Following convention for the DH method the first co-ordinate frame is designated #0 as shown in Fig.1(b) (i) front and (ii) side views We also number the joints from #0 to #5 corresponding with the frame number*. Frame #6 is the tool tip (not a joint). Frame #0 in the datum position is also the base frame in real world co-ordinates.
* It is more conventional to designate the first joint #1 but for this example it seems to me less confusing to use the same number for frame and joint.
The DH method requires co-ordinate frames set up in accordance with very specific rules which we now state. Co-ordinate frames are considered in pairs, successive frames being designated frame n and frame (n-1) with co-ordinates denoted Xn X(n-1) etc.
Rule 1 The axis of rotation of every frame associated with a revolute joint must be the Z axis*.
* also applies to the axis of linear movement for a prismatic joint.
Rule 2 Axis Xn must be perpendicular to axis Z (n-1)
Rule 3 Axis Xn must intersect axis Z(n-1) . To achieve this requirement frame n can: (a) be rotated, or (b) translated along one of the joint axes.
Rule 4 The Y axis in all frames must be orientated in accordance with the right hand rule.
We now set up each co-ordinate frame in the robot model in accordance with DH rules. Diagrams and summaries explain the process.
Fig.2 below illustrates DH rules for frame co-ordinates applied to frame 0 (associated with joint 0) and frame 1 (associated with joint 1). In this case frame 1 is frame n and frame 0 is frame (n-1)
Frame 0
Frame 1
Fig.3 above illustrates DH rules for frame co-ordinates applied to frame 1 (associated with joint 1) and frame 2 (associated with joint 2). In this case frame 2 is frame n and frame 1 is frame (n-1)
Frame 1 has been established (frame repositioned).
Frame 2
Fig.4 above illustrates DH rules for frame co-ordinates applied to frame 2 (associated with joint 2) and frame 3 (associated with joint 3). In this case frame 3 is frame n and frame 2 is frame (n-1).
Frame 2 has been established.
Frame 3
Fig.5 above illustrates DH rules for frame co-ordinates applied to frame 3 (associated with joint 3) and frame 4 (associated with joint 4). In this case frame 4 is frame n and frame 3 is frame (n-1).

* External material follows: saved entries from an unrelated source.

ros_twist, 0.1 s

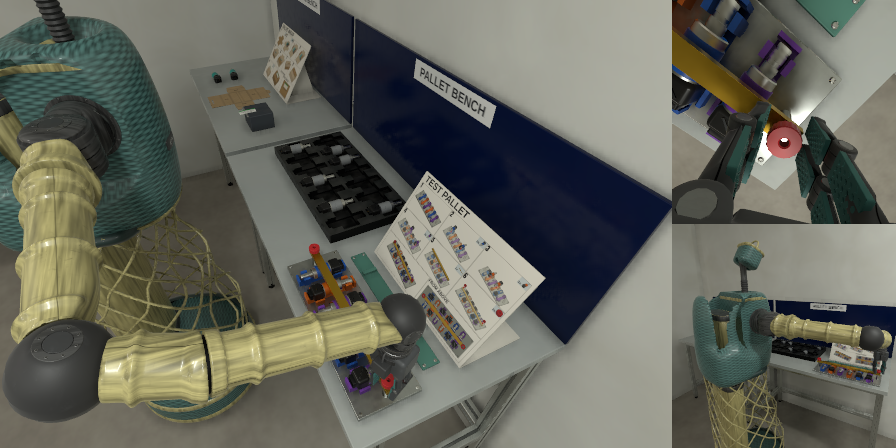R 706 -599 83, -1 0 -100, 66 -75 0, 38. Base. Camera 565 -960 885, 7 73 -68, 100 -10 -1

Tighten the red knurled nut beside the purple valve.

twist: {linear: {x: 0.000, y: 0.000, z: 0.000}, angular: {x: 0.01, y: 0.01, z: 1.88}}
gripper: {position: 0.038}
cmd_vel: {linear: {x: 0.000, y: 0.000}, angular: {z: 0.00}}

Frame 3 has been established (frame repositioned).
Frame 4
Fig.6 above illustrates DH rules for frame co-ordinates applied to frame 4 (associated with joint 4) and frame 5 (associated with joint 5). In this case frame 5 is frame n and frame 4 is frame (n-1).

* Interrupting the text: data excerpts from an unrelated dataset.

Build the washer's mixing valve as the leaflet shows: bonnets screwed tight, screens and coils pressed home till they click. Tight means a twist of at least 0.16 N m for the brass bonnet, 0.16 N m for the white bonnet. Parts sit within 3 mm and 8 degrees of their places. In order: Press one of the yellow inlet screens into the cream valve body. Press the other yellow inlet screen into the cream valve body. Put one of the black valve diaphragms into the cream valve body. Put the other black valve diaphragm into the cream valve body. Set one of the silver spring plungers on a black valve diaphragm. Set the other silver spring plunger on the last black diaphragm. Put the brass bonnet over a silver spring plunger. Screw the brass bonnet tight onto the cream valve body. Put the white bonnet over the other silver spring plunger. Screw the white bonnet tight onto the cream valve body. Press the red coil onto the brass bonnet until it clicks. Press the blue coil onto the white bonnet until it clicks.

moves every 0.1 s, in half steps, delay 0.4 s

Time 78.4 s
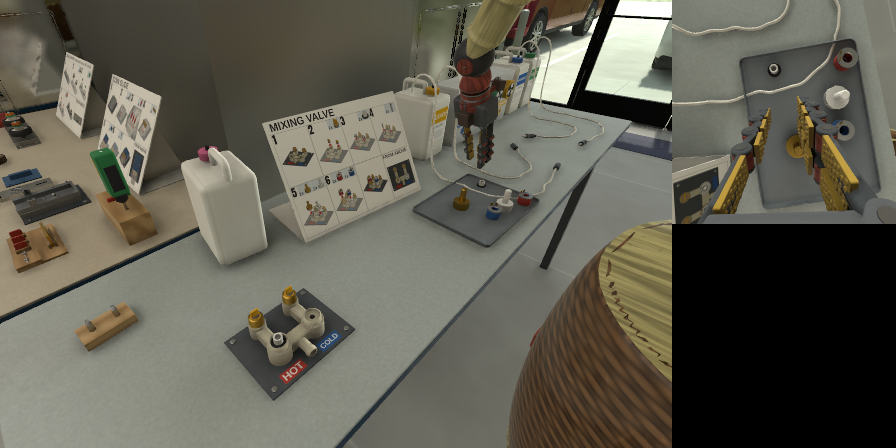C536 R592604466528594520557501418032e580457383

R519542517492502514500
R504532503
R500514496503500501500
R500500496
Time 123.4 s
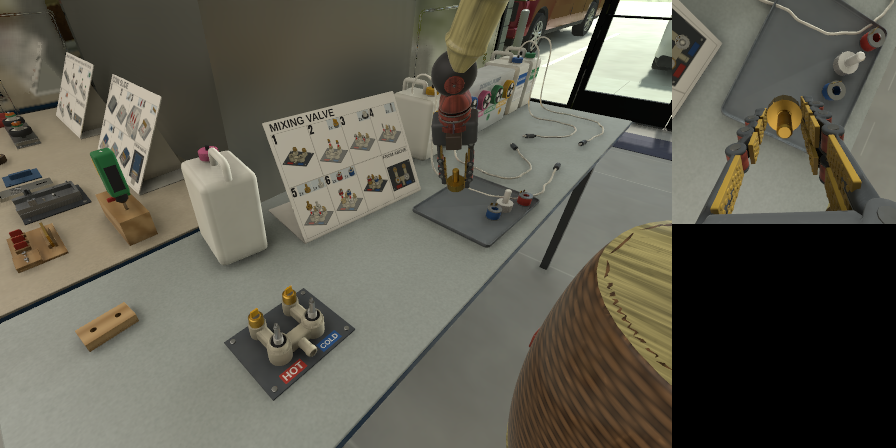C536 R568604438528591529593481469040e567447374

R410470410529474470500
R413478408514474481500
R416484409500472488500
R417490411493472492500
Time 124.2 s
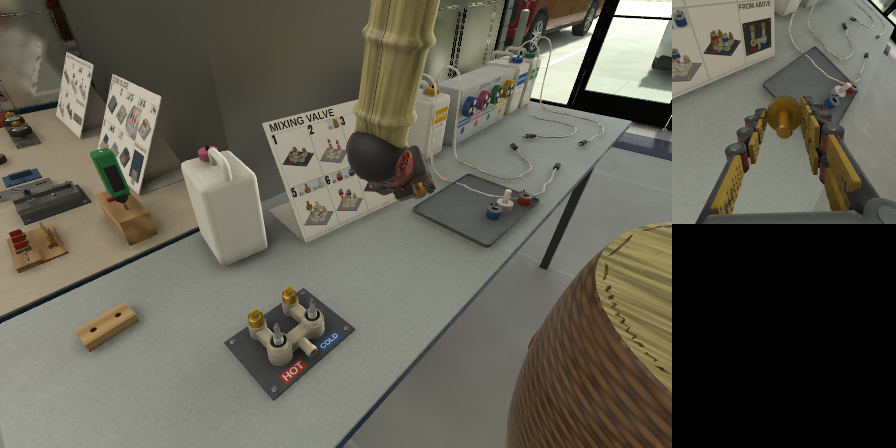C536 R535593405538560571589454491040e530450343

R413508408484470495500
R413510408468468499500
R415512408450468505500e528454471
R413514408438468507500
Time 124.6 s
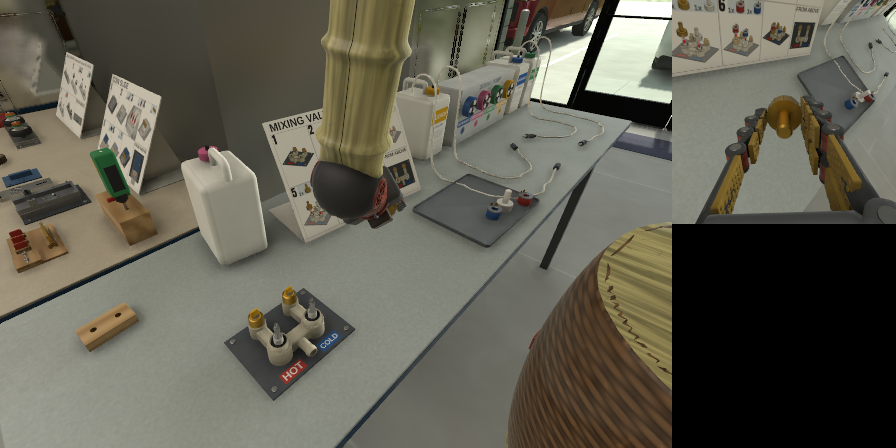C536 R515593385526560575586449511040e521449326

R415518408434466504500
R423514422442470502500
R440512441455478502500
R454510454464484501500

Frame 4 has been established.
Frame 5
Fig.7 above illustrates DH rules for frame co-ordinates applied to frame 5 (associated with joint 5) and frame 6 (associated with the tool tip). In this case frame 6 is frame n and frame 5 is frame (n-1).
Frame 5 has been established.
Frame 6
Fig. 8 below shows the complete set of co-ordinate frames for forward kinematic analysis of this six axis robot using the DH method.

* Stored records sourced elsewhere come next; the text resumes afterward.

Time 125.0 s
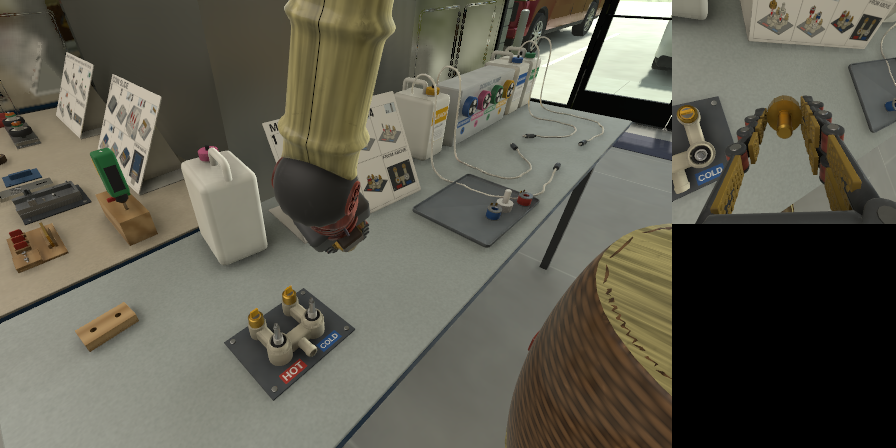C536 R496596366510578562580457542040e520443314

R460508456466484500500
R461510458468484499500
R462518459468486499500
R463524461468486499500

With the co-ordinate frames set up according to DH rules we now define the four DH parameters designated θ, α (alpha), r * and d.
* sometimes denoted a but easily mistaken in print for α
Parameter θ
θn is the addition of two angles: angle1 is the angle required to rotate axis X(n-1) around axis Z(n-1) such that axis X(n-1) is parallel to axis Xn ; angle 2 is the angle the revolute joint associated with frame (n-1) rotates around axis Z(n-1) We will denote angle 1 as θn/ and angle 2 as θn//.
Parameter α
αn is the angle required to rotate axis Z(n-1) around axis* Xn such that axis Z(n-1) is parallel to axis Zn
* This is a tricky parameter as rotation is around an axis in another frame.
Parameter r
rn is the displacement in the Xn direction from the centre of frame (n -1) to the centre of frame n .
Parameter d
dn is the displacement in the Z(n-1) direction from the centre of frame (n -1) to the centre of frame n .
These parameters will become clearer as we work through each pair of co-ordinate frames. Note that rotations around and displacements along the Y axis play no active part in the DH method.
DH parameters are normally presented in a table shown below with each co-ordinate pair designated by a number n. Our robot model has 6 co-ordinate pairs (seven frames*) giving the following parameter table.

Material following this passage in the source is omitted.